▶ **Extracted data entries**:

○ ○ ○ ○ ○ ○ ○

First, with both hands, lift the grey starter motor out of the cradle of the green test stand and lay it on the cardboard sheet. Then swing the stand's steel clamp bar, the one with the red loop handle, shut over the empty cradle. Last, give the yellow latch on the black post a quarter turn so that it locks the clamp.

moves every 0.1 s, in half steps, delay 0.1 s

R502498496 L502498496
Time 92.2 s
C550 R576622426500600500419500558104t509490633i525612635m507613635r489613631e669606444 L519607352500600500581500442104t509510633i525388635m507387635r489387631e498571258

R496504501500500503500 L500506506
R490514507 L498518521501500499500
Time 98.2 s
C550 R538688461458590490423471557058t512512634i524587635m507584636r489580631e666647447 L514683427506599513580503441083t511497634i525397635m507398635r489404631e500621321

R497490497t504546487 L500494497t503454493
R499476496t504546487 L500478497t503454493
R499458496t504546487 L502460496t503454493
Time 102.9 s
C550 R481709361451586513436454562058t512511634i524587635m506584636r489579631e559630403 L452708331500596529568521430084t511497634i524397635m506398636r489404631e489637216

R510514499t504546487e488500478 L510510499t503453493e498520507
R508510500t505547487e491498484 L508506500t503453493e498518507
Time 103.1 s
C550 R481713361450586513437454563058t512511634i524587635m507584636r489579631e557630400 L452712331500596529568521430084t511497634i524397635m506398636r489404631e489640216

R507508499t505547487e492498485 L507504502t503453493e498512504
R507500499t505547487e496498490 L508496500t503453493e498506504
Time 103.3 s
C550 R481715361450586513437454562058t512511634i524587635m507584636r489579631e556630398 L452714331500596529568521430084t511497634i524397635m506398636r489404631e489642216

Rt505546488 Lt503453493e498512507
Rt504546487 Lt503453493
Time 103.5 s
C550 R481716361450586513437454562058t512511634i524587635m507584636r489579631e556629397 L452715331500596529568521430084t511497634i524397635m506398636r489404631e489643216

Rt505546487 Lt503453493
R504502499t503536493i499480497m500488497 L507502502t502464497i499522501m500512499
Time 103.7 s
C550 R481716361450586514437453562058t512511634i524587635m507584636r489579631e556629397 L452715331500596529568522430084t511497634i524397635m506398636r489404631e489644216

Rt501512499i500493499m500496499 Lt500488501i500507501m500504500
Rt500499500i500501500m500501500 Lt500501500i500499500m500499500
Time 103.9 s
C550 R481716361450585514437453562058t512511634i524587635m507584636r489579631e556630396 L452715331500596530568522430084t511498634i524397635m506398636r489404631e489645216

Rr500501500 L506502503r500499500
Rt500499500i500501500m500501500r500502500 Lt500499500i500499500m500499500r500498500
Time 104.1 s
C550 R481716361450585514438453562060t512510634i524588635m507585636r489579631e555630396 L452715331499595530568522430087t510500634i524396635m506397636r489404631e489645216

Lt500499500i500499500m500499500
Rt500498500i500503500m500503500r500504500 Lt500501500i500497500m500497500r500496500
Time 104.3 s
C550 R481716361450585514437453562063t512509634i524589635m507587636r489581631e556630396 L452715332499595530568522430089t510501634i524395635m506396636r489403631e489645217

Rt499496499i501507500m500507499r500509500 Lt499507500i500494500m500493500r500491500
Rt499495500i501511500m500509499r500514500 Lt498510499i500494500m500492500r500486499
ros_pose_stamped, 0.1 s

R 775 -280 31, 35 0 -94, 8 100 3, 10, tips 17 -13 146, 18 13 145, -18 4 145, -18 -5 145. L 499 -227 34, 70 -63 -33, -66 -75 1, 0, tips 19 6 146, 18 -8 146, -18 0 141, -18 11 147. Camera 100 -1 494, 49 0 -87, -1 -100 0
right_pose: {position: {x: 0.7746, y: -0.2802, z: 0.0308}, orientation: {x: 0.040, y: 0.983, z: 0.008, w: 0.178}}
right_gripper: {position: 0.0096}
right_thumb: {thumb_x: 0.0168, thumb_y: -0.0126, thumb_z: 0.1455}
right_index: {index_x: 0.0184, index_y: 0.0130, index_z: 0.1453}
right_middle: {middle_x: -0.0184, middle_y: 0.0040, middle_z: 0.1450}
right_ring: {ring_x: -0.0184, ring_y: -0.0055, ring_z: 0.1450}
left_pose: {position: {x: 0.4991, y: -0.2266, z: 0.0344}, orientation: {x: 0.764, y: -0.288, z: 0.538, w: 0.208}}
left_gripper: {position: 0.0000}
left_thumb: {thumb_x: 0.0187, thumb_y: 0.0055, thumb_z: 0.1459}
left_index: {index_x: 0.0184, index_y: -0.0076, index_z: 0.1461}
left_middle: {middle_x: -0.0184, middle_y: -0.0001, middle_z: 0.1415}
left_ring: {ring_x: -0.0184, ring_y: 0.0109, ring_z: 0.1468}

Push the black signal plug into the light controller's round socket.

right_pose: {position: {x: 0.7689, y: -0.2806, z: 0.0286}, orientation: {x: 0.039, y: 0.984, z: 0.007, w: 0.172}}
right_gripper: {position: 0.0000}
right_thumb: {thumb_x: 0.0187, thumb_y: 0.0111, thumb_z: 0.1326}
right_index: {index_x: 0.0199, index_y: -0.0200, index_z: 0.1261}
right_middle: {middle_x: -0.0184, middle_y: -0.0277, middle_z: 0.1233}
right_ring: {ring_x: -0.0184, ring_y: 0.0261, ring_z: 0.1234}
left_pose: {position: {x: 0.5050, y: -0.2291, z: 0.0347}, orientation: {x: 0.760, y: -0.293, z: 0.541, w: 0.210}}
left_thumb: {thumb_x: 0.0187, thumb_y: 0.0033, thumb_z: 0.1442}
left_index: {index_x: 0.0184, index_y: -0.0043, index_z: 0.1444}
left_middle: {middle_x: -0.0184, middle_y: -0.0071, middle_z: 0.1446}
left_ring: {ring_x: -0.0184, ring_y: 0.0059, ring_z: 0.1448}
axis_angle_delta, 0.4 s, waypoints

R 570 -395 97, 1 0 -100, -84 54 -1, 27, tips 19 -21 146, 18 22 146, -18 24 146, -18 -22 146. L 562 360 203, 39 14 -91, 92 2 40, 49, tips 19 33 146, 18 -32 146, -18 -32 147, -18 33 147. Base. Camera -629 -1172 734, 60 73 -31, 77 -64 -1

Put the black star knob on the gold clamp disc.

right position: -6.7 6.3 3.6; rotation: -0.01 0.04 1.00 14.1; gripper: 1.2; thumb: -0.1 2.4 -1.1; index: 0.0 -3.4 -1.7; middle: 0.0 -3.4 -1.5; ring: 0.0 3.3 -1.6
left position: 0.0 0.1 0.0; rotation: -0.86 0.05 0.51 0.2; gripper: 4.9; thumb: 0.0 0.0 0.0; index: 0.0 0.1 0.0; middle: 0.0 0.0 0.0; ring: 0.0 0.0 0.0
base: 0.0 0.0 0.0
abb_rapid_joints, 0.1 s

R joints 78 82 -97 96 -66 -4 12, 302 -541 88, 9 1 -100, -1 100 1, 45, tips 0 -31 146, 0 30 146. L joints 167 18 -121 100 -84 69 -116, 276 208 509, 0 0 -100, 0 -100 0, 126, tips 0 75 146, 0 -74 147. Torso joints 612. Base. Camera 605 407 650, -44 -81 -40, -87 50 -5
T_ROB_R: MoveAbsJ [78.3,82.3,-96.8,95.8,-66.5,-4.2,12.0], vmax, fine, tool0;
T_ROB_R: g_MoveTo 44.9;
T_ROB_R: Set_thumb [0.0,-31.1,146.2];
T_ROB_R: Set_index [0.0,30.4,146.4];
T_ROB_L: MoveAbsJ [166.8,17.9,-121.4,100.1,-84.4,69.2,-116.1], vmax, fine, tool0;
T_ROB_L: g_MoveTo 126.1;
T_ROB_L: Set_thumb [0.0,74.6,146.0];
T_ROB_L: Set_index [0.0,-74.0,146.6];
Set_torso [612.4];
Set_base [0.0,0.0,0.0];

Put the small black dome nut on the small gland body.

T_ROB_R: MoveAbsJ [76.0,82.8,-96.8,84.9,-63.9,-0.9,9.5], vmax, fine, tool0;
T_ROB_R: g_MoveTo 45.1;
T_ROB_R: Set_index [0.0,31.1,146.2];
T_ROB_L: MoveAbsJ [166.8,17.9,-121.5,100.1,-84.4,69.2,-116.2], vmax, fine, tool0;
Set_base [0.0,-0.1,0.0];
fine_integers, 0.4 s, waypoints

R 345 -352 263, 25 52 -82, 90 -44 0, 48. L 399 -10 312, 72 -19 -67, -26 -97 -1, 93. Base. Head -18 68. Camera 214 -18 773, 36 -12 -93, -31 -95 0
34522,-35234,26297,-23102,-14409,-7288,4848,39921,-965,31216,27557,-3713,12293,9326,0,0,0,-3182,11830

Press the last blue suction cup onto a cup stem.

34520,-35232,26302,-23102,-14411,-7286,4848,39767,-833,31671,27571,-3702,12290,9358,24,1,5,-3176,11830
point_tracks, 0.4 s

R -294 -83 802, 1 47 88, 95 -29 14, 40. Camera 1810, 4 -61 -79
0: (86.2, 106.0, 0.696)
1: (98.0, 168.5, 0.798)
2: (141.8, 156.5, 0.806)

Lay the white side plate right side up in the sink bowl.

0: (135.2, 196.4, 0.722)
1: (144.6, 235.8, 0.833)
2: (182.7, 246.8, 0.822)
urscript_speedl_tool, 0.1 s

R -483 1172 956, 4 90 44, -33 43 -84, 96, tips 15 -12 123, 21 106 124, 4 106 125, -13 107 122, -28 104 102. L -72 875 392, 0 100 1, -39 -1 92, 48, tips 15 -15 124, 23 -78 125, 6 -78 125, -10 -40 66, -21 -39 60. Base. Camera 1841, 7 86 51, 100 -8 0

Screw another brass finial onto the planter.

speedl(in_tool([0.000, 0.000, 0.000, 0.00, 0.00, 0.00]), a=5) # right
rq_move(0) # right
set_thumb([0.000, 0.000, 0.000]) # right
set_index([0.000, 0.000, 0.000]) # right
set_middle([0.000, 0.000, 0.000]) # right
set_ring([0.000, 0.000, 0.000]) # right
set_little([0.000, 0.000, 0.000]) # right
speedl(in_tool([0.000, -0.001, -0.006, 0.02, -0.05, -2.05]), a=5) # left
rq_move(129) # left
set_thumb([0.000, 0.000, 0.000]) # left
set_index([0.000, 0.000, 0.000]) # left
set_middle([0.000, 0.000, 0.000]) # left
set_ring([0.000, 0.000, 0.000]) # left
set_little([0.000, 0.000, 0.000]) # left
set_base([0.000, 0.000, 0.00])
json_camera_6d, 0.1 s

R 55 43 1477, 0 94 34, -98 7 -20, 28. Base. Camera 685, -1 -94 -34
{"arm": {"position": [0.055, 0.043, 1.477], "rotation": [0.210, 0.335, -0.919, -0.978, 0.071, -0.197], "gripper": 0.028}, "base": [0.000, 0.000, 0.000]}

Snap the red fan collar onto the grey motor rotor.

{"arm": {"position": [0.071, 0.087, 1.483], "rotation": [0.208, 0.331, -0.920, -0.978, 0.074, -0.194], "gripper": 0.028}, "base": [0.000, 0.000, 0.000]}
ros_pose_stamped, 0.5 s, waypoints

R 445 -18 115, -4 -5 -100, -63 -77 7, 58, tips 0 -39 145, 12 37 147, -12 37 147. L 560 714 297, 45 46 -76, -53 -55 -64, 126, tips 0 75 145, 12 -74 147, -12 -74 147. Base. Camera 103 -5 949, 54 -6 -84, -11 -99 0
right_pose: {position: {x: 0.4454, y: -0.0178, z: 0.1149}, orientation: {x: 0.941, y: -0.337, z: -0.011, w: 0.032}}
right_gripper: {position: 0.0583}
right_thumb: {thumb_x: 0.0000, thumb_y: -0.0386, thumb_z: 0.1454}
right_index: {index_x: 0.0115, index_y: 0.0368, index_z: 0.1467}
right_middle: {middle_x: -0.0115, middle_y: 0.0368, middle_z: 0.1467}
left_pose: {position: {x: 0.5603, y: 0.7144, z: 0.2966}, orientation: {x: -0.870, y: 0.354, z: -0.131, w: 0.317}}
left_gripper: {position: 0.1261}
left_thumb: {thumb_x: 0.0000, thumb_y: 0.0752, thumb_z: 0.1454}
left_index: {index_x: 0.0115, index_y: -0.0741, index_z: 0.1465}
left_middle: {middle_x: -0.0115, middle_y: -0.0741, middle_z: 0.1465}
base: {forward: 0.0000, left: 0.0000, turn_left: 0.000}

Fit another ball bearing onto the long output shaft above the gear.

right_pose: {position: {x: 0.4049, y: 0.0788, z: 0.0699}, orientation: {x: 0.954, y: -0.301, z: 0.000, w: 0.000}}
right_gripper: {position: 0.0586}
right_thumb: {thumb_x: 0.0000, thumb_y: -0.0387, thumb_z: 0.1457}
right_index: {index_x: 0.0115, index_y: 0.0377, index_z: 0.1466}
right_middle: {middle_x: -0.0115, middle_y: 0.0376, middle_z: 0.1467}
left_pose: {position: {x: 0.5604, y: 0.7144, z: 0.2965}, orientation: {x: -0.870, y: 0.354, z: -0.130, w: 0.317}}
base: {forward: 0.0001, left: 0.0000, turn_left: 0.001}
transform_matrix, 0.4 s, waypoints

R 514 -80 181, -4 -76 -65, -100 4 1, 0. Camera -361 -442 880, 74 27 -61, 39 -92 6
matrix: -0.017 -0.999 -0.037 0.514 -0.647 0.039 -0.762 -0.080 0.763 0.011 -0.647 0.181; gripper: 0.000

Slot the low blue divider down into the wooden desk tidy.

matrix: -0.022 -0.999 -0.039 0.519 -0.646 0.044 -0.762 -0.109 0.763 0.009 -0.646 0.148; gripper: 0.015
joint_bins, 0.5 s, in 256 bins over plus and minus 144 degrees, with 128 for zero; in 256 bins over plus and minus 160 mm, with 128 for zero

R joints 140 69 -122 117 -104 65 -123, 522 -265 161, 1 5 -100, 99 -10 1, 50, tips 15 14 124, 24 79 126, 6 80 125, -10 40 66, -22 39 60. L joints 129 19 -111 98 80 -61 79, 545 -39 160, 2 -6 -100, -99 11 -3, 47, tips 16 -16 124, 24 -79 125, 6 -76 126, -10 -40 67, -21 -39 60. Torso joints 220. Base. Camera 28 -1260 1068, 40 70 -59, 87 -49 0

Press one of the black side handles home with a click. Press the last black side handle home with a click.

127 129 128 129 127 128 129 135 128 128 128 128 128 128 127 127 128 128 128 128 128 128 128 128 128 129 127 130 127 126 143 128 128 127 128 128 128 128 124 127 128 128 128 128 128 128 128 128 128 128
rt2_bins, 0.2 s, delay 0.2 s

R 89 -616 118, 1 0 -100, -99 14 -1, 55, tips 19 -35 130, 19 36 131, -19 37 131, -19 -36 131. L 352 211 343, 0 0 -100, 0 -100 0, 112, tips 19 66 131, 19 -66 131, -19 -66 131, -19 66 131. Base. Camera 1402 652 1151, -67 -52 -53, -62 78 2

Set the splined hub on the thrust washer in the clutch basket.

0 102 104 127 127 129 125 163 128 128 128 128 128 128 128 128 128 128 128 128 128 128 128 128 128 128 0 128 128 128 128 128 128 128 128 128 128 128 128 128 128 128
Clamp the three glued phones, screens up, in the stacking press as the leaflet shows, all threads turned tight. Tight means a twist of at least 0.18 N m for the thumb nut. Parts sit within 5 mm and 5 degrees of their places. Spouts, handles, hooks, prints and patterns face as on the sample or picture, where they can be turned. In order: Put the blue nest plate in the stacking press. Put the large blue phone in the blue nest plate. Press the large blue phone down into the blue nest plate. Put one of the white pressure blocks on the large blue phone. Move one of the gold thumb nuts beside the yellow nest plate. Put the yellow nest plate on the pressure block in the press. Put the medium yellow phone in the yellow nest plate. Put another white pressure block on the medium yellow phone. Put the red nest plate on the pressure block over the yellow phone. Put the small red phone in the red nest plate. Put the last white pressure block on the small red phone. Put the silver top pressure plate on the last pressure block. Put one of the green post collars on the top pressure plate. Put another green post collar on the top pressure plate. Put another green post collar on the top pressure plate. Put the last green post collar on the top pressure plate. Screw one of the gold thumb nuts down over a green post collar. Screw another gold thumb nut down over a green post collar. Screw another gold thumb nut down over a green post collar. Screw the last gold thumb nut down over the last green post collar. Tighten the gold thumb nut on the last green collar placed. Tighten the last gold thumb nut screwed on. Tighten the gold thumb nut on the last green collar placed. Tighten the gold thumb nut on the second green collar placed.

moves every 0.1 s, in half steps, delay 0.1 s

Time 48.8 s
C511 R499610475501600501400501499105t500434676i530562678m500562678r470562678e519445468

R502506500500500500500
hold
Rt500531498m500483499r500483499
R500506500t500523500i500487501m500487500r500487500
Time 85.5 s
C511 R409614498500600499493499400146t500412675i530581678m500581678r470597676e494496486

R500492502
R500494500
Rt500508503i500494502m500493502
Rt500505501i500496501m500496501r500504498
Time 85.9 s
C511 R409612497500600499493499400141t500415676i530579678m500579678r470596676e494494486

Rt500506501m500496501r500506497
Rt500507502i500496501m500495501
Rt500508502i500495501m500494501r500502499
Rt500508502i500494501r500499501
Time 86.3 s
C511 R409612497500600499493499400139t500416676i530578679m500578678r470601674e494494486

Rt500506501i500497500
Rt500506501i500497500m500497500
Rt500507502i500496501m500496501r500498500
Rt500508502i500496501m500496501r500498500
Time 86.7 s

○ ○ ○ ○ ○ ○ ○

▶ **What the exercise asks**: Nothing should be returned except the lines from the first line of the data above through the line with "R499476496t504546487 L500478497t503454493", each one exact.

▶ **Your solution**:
First, with both hands, lift the grey starter motor out of the cradle of the green test stand and lay it on the cardboard sheet. Then swing the stand's steel clamp bar, the one with the red loop handle, shut over the empty cradle. Last, give the yellow latch on the black post a quarter turn so that it locks the clamp.

moves every 0.1 s, in half steps, delay 0.1 s

R502498496 L502498496
Time 92.2 s
C550 R576622426500600500419500558104t509490633i525612635m507613635r489613631e669606444 L519607352500600500581500442104t509510633i525388635m507387635r489387631e498571258

R496504501500500503500 L500506506
R490514507 L498518521501500499500
Time 98.2 s
C550 R538688461458590490423471557058t512512634i524587635m507584636r489580631e666647447 L514683427506599513580503441083t511497634i525397635m507398635r489404631e500621321

R497490497t504546487 L500494497t503454493
R499476496t504546487 L500478497t503454493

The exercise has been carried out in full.